Bar chart for post on Risky Business of CD Rates

The Risky Business of CD Rates

Last November, J opened a CD at Ally Bank. The idea came from a big conversation we had about making his money work harder.

He invested $500 in a 2-year Raise Your Rate CD at 1.5% at Ally. This type of CD allowed him to increase the rate once during the term. (For reference, his online savings account was earning 1.25%.)

What happened

Fast foward to this spring and I saw the rates going up. And up. And up.

It’s hard to know when to take action and when to hold, so for awhile, we held steady.

We also watched regular savings account rates rise and for a bit, the savings account rate was higher than the CD rate. (It’s currently 1.75%.)

In June, we finally bit the bullet and increased the CD rate to 2.35%. The CD matures next November 2019.

And now the rate is currently 2.5%.

What we learned

CDs can definitely have a place in a well-balanced portfolio and have some benefits:

  • The money is locked away so we can’t get to it and spend it
  • BUT, we’ll have access to the money in a short time (about a year)
  • We’re earning more with the CD than with a regular savings account
  • And we’re diversified! J doesn’t have all his eggs in one basket which is good (unless you’re Easter egg hunting where you DO want all the eggs in your basket <– J’s contribution to this article when I had to explain the word diversified)
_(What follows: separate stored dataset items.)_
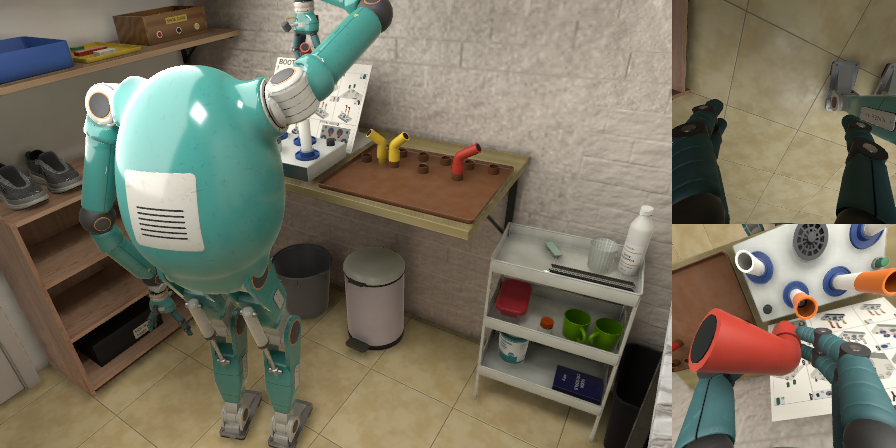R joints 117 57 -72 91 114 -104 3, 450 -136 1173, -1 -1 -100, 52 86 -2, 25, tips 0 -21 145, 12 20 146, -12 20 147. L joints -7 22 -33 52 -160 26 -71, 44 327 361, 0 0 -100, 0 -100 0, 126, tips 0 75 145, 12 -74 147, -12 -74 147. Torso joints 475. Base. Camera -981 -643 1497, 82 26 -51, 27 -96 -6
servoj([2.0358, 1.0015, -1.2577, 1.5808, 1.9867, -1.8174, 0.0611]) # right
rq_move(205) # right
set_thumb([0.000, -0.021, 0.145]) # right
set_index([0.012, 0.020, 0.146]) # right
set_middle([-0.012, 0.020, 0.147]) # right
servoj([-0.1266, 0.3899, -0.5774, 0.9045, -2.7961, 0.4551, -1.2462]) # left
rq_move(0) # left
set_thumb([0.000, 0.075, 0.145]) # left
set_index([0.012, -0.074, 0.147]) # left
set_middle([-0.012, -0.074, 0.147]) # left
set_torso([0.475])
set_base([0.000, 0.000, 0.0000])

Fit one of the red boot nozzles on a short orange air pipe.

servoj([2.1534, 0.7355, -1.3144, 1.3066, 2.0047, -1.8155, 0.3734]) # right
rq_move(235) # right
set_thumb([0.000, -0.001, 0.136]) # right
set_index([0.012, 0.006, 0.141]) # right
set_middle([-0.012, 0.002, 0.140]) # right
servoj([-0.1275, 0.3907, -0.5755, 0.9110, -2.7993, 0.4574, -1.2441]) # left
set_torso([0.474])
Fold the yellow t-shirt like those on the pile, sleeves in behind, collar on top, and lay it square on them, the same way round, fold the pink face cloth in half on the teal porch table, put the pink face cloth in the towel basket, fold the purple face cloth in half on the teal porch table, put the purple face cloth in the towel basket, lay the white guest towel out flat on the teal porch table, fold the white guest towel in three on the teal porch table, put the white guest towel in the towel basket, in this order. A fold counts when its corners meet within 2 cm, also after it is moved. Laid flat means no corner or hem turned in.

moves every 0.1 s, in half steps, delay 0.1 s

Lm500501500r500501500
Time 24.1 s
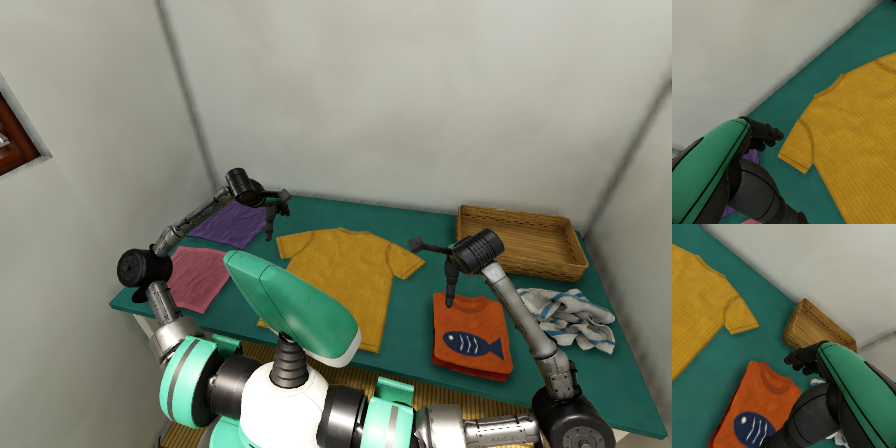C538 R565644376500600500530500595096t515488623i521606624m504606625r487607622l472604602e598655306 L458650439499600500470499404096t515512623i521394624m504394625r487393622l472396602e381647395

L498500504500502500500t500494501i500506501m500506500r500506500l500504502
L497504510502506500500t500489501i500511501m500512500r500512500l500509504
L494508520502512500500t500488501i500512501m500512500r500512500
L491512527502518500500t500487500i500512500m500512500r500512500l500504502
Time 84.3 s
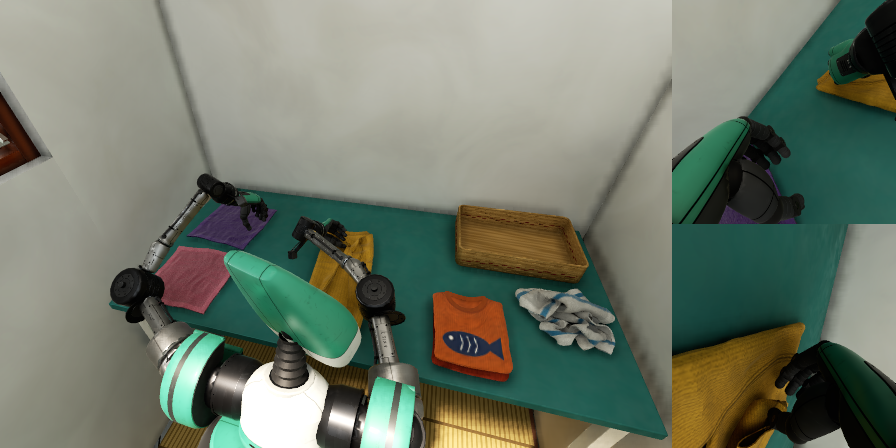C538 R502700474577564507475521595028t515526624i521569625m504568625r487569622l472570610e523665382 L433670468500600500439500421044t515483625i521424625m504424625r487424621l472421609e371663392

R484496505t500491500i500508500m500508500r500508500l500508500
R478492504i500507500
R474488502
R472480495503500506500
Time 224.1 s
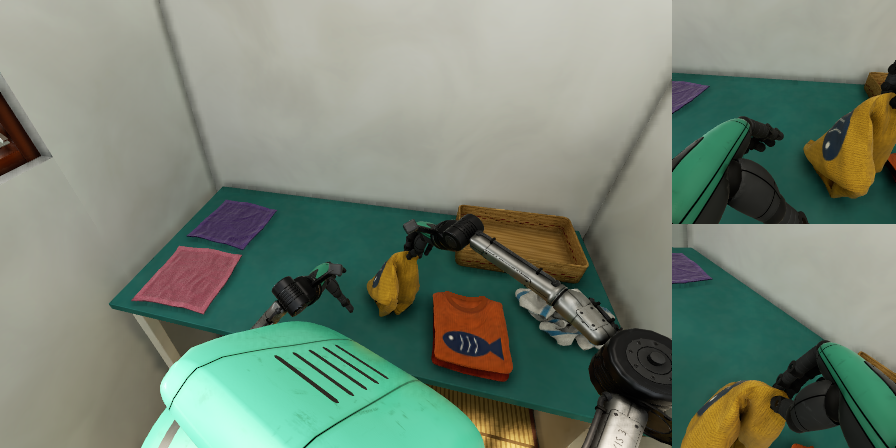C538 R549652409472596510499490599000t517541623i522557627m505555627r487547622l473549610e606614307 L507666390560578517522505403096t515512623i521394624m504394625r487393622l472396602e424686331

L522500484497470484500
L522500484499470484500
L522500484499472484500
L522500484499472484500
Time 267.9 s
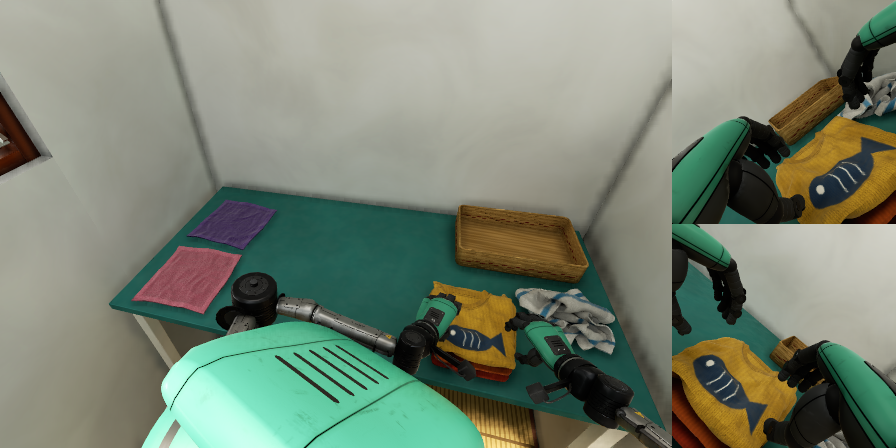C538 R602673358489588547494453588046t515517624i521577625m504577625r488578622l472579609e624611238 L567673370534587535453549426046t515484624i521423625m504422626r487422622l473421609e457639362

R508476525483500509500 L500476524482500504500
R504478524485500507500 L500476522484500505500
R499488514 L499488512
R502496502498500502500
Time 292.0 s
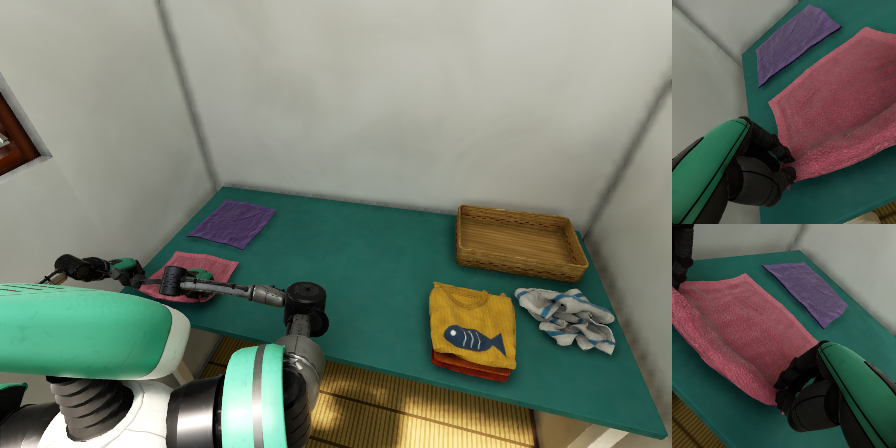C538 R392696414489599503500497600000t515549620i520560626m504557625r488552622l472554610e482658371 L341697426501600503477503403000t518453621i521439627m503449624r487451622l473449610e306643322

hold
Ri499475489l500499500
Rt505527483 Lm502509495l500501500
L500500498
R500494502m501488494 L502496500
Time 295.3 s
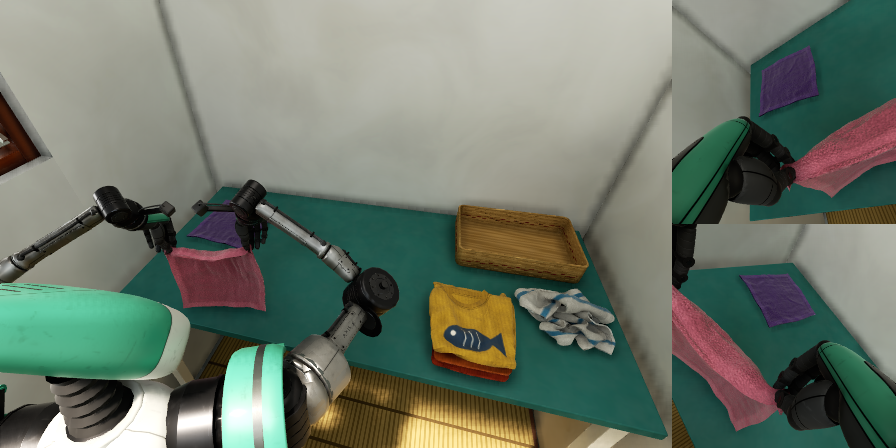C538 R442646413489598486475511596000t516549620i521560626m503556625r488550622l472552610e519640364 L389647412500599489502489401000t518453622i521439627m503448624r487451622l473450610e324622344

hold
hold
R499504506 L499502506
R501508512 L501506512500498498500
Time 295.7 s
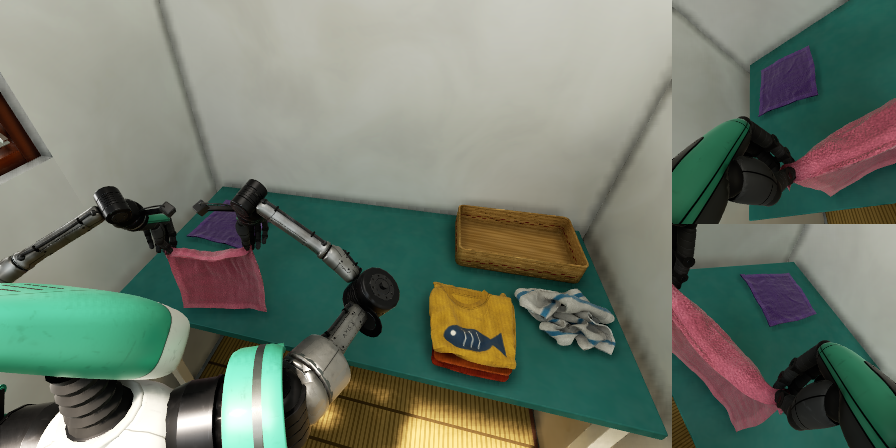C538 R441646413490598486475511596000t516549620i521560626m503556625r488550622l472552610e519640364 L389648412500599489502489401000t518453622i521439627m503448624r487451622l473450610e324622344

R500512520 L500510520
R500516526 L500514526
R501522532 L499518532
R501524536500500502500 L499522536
I think it depends on what you’re saving for, when you need the money and your risk tolerance. Because he didn’t need the money right away, but wanted to experiment, investing a small portion of his money in a CD gave us invaluable experience.

So overall, I’d say we’re happy (even though the current rate is higher than the rate we have now).

Just a bit about CD ladders

If you’re going to invest in CDs, the ladder is definitely the way to go. It involves shorter terms, smaller amounts of money and staggering investments so that CDs mature at different times.

The benefits are that your interest rate risk is limited (you have regular opportunities to invest) and your liquidity risk is limited (you have access to your money more consistently).

Read more about CD ladders at the Motley Fool.

What about you? Do you invest in CDs? Why or why not?